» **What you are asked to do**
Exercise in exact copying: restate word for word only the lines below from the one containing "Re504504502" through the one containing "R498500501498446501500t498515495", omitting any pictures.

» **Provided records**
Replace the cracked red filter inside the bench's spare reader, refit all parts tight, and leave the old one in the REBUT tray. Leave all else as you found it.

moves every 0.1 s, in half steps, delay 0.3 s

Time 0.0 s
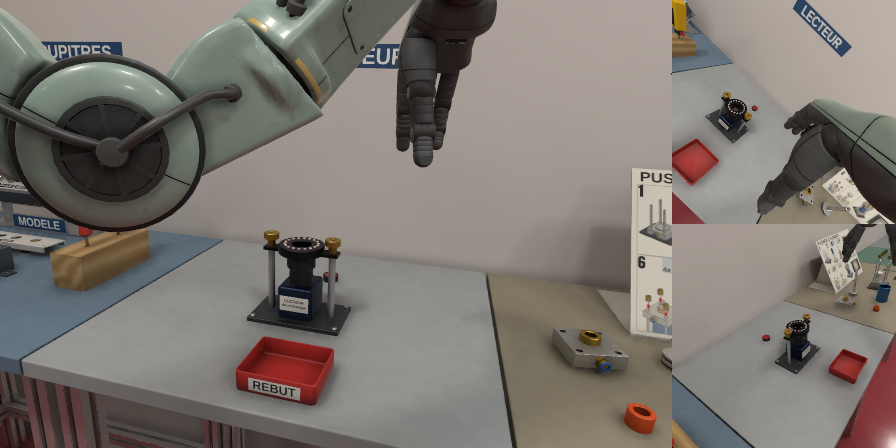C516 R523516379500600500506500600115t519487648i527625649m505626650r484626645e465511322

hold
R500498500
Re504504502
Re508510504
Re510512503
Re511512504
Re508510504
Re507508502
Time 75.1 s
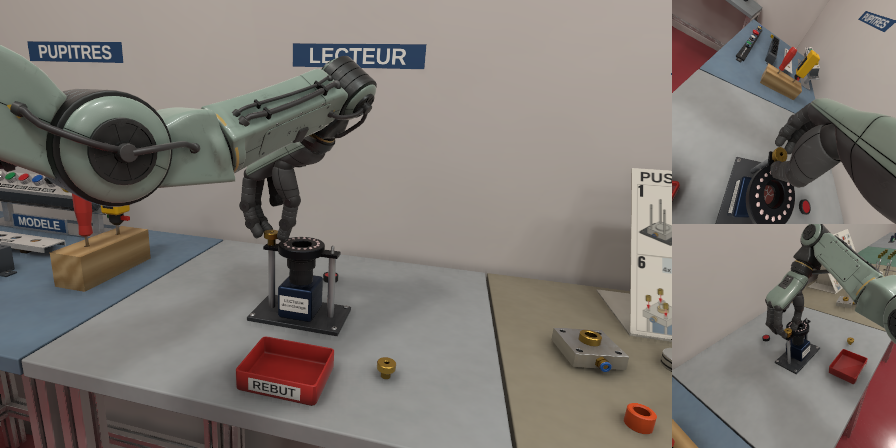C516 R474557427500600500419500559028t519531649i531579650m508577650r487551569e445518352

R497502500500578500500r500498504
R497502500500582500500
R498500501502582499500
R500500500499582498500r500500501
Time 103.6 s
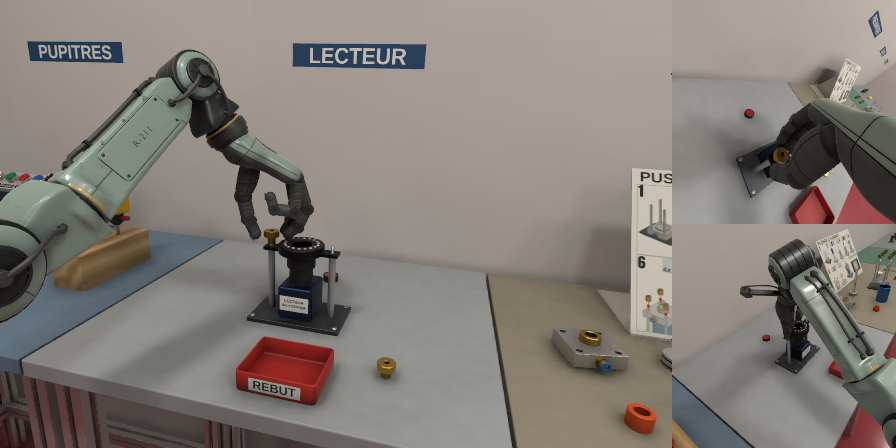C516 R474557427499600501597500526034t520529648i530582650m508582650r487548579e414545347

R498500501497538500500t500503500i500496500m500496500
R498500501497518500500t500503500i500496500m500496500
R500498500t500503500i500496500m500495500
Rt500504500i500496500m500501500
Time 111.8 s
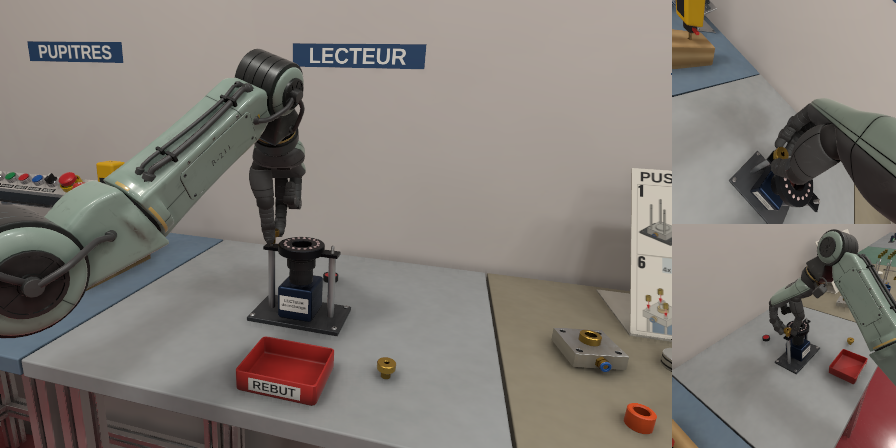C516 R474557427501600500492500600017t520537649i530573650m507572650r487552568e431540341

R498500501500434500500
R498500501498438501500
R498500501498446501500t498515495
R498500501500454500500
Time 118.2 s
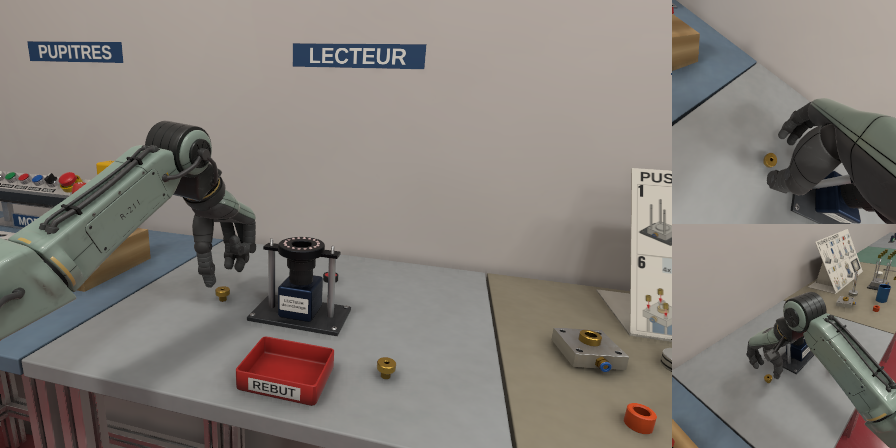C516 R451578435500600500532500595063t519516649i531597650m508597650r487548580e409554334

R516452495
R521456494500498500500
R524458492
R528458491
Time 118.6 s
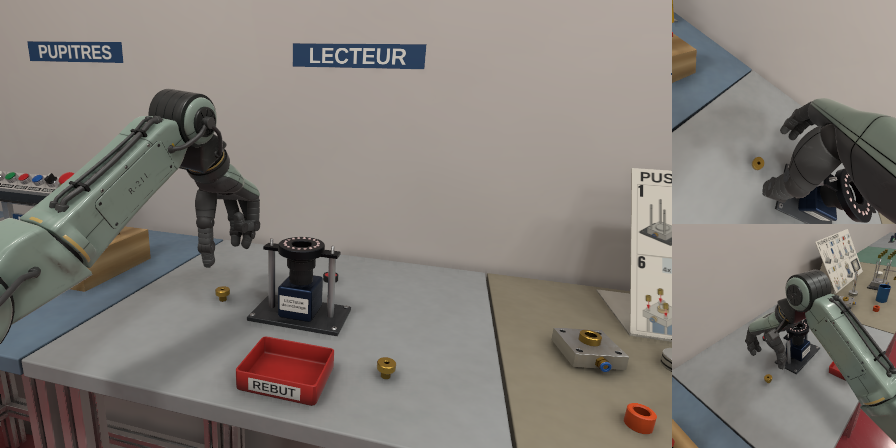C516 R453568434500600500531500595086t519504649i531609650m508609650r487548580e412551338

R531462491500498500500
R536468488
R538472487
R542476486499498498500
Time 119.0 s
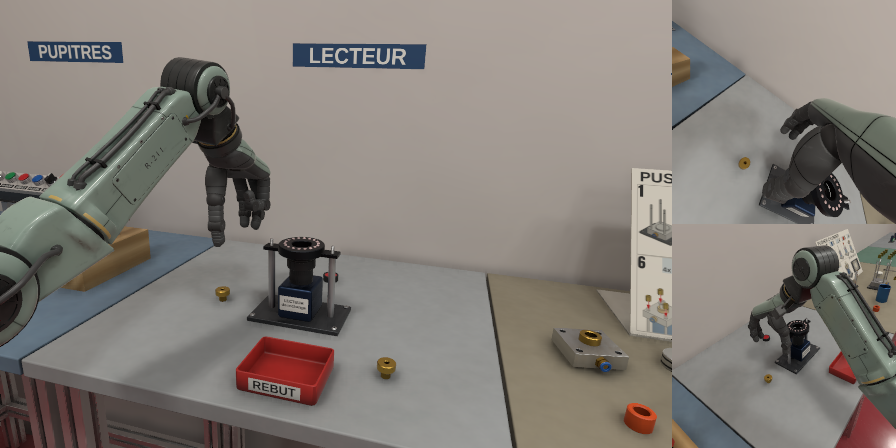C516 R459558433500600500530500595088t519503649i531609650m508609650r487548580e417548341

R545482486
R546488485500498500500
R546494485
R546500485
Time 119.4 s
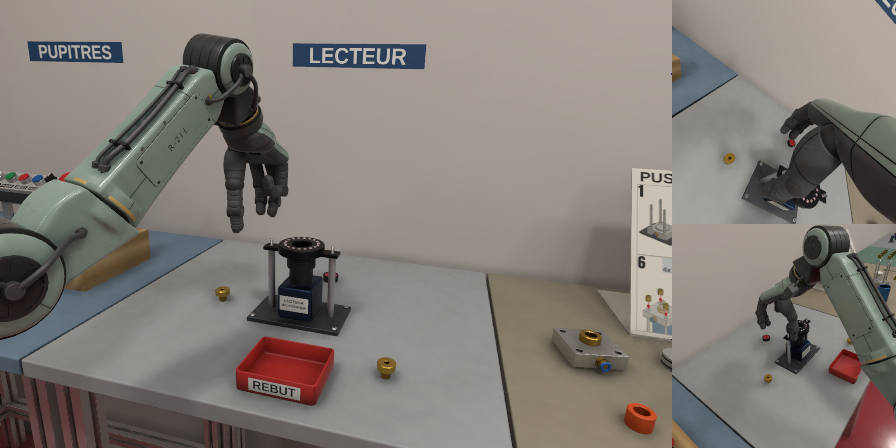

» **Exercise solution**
Re504504502
Re508510504
Re510512503
Re511512504
Re508510504
Re507508502
Time 75.1 s
C516 R474557427500600500419500559028t519531649i531579650m508577650r487551569e445518352

R497502500500578500500r500498504
R497502500500582500500
R498500501502582499500
R500500500499582498500r500500501
Time 103.6 s
C516 R474557427499600501597500526034t520529648i530582650m508582650r487548579e414545347

R498500501497538500500t500503500i500496500m500496500
R498500501497518500500t500503500i500496500m500496500
R500498500t500503500i500496500m500495500
Rt500504500i500496500m500501500
Time 111.8 s
C516 R474557427501600500492500600017t520537649i530573650m507572650r487552568e431540341

R498500501500434500500
R498500501498438501500
R498500501498446501500t498515495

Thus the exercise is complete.